步骤三:创建运维平台服务 Yaml 文件
准备配置文件目录
mkdir -p /data/mingdao/script/kubernetes/ops/
cd /data/mingdao/script/kubernetes/ops/
创建主配置文件 ops.yaml
创建 ops.yaml 文件,该配置定义了运维平台的完整组件架构:
ops-agent-1:负责监控 mongodb-1、elasticsearch-1、kafka-1 以及其他共享组件ops-agent-2:负责监控 mongodb-2、elasticsearch-2、kafka-2ops-agent-3:负责监控 mongodb-3、elasticsearch-3、kafka-3
cat > ops.yaml << 'EOF'
apiVersion: v1
kind: ConfigMap
metadata:
name: ops-config
namespace: hap-ops
data:
TZ: "Asia/Shanghai"
ENV_OPS_TOKEN: "SS9PobGG7SDTpcyfSZ1VVmn3gCmy2P52tYk" # 首次部署 务必修改,此为运维平台访问认证密钥
ENV_PROMETHEUS_HOST: "svc_01/192.168.1.5:59100,svc_02/192.168.1.6:59100,svc_03/192.168.1.7:59100" # 替换为实际的 Node Exporter 服务地址
ENV_PROMETHEUS_SERVER: "http://ops-prometheus:9090"

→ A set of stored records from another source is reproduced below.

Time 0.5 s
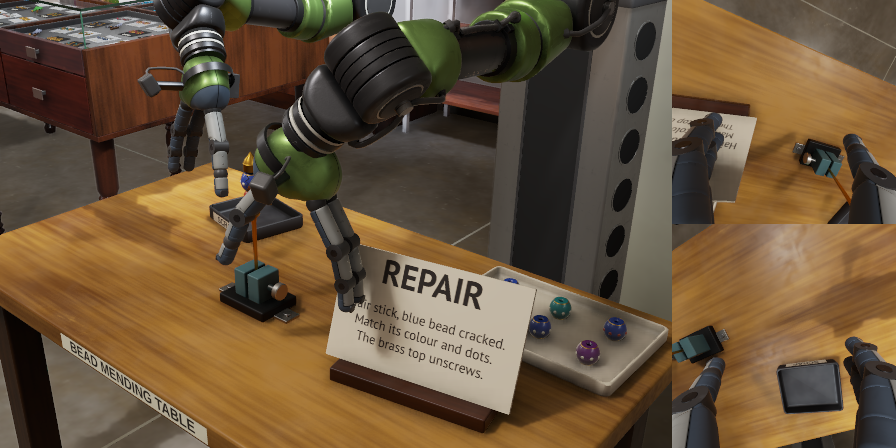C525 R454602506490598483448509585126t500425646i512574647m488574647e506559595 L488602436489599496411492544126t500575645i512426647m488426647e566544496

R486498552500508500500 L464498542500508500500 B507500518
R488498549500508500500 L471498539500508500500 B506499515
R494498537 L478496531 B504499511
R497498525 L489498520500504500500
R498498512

ENV_PROMETHEUS_GRAFANA: "http://ops-prometheus:3000"
ENV_PROMETHEUS_ALERT: "http://ops-prometheus:9093"
ENV_PROMETHEUS_KARMA: "http://ops-prometheus:8080"
ENV_PROMETHEUS_KAFKA: "kafka_1/ops-agent-1:9308,kafka_2/ops-agent-2:9308,kafka_3/ops-agent-3:9308"
ENV_PROMETHEUS_ELASTICSEARCH: "elasticsearch_1/ops-agent-1:9114,elasticsearch_2/ops-agent-2:9114,elasticsearch_3/ops-agent-3:9114"
ENV_PROMETHEUS_REDIS: "redis_1/ops-agent-1:9121"
ENV_PROMETHEUS_MONGODB: "mongodb_1/ops-agent-1:9216,mongodb_2/ops-agent-2:9216,mongodb_3/ops-agent-3:9216"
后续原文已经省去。